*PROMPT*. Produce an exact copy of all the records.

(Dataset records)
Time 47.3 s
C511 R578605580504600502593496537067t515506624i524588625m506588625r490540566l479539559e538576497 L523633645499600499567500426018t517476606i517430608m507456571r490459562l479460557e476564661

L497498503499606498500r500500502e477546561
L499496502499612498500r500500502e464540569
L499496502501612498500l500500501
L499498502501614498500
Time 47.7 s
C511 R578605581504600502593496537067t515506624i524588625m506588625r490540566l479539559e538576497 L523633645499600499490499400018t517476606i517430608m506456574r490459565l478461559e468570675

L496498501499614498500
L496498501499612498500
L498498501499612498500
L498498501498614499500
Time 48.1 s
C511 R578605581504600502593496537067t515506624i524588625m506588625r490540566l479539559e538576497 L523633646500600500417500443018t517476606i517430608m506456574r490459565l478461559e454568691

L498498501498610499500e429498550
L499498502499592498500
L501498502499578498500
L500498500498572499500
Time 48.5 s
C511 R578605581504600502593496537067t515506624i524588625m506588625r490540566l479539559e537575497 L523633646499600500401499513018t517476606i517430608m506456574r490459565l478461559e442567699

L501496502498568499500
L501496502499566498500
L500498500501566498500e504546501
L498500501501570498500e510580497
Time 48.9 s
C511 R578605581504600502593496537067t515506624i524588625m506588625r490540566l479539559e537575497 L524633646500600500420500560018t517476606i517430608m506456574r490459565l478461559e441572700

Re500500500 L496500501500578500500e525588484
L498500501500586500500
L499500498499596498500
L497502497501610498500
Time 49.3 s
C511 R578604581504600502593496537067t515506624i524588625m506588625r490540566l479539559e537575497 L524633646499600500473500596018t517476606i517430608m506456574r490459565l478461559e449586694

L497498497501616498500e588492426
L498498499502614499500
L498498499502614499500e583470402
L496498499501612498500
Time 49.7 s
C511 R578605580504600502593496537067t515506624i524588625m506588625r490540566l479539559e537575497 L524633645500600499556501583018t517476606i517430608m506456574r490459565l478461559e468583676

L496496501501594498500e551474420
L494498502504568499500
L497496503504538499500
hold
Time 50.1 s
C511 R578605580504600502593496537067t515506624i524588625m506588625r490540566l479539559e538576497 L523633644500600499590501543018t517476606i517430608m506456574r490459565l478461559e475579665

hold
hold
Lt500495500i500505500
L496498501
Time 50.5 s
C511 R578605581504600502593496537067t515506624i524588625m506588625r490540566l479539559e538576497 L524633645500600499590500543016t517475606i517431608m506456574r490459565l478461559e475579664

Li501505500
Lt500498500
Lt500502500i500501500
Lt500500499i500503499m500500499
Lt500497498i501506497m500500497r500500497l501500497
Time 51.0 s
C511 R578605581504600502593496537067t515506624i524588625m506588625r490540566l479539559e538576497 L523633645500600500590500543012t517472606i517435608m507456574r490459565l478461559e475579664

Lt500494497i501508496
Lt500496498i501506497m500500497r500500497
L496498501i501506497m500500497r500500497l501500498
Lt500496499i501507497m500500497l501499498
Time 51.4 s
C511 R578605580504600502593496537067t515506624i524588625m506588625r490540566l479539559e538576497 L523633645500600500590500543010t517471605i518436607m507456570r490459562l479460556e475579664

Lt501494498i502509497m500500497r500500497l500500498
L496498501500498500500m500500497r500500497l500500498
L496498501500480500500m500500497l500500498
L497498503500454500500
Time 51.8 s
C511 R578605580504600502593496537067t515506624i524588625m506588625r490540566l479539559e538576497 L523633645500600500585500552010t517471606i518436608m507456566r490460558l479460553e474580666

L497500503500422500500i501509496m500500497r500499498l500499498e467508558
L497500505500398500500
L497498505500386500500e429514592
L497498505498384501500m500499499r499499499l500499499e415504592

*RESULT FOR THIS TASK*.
Time 47.3 s
C511 R578605580504600502593496537067t515506624i524588625m506588625r490540566l479539559e538576497 L523633645499600499567500426018t517476606i517430608m507456571r490459562l479460557e476564661

L497498503499606498500r500500502e477546561
L499496502499612498500r500500502e464540569
L499496502501612498500l500500501
L499498502501614498500
Time 47.7 s
C511 R578605581504600502593496537067t515506624i524588625m506588625r490540566l479539559e538576497 L523633645499600499490499400018t517476606i517430608m506456574r490459565l478461559e468570675

L496498501499614498500
L496498501499612498500
L498498501499612498500
L498498501498614499500
Time 48.1 s
C511 R578605581504600502593496537067t515506624i524588625m506588625r490540566l479539559e538576497 L523633646500600500417500443018t517476606i517430608m506456574r490459565l478461559e454568691

L498498501498610499500e429498550
L499498502499592498500
L501498502499578498500
L500498500498572499500
Time 48.5 s
C511 R578605581504600502593496537067t515506624i524588625m506588625r490540566l479539559e537575497 L523633646499600500401499513018t517476606i517430608m506456574r490459565l478461559e442567699

L501496502498568499500
L501496502499566498500
L500498500501566498500e504546501
L498500501501570498500e510580497
Time 48.9 s
C511 R578605581504600502593496537067t515506624i524588625m506588625r490540566l479539559e537575497 L524633646500600500420500560018t517476606i517430608m506456574r490459565l478461559e441572700

Re500500500 L496500501500578500500e525588484
L498500501500586500500
L499500498499596498500
L497502497501610498500
Time 49.3 s
C511 R578604581504600502593496537067t515506624i524588625m506588625r490540566l479539559e537575497 L524633646499600500473500596018t517476606i517430608m506456574r490459565l478461559e449586694

L497498497501616498500e588492426
L498498499502614499500
L498498499502614499500e583470402
L496498499501612498500
Time 49.7 s
C511 R578605580504600502593496537067t515506624i524588625m506588625r490540566l479539559e537575497 L524633645500600499556501583018t517476606i517430608m506456574r490459565l478461559e468583676

L496496501501594498500e551474420
L494498502504568499500
L497496503504538499500
hold
Time 50.1 s
C511 R578605580504600502593496537067t515506624i524588625m506588625r490540566l479539559e538576497 L523633644500600499590501543018t517476606i517430608m506456574r490459565l478461559e475579665

hold
hold
Lt500495500i500505500
L496498501
Time 50.5 s
C511 R578605581504600502593496537067t515506624i524588625m506588625r490540566l479539559e538576497 L524633645500600499590500543016t517475606i517431608m506456574r490459565l478461559e475579664

Li501505500
Lt500498500
Lt500502500i500501500
Lt500500499i500503499m500500499
Lt500497498i501506497m500500497r500500497l501500497
Time 51.0 s
C511 R578605581504600502593496537067t515506624i524588625m506588625r490540566l479539559e538576497 L523633645500600500590500543012t517472606i517435608m507456574r490459565l478461559e475579664

Lt500494497i501508496
Lt500496498i501506497m500500497r500500497
L496498501i501506497m500500497r500500497l501500498
Lt500496499i501507497m500500497l501499498
Time 51.4 s
C511 R578605580504600502593496537067t515506624i524588625m506588625r490540566l479539559e538576497 L523633645500600500590500543010t517471605i518436607m507456570r490459562l479460556e475579664

Lt501494498i502509497m500500497r500500497l500500498
L496498501500498500500m500500497r500500497l500500498
L496498501500480500500m500500497l500500498
L497498503500454500500
Time 51.8 s
C511 R578605580504600502593496537067t515506624i524588625m506588625r490540566l479539559e538576497 L523633645500600500585500552010t517471606i518436608m507456566r490460558l479460553e474580666

L497500503500422500500i501509496m500500497r500499498l500499498e467508558
L497500505500398500500
L497498505500386500500e429514592
L497498505498384501500m500499499r499499499l500499499e415504592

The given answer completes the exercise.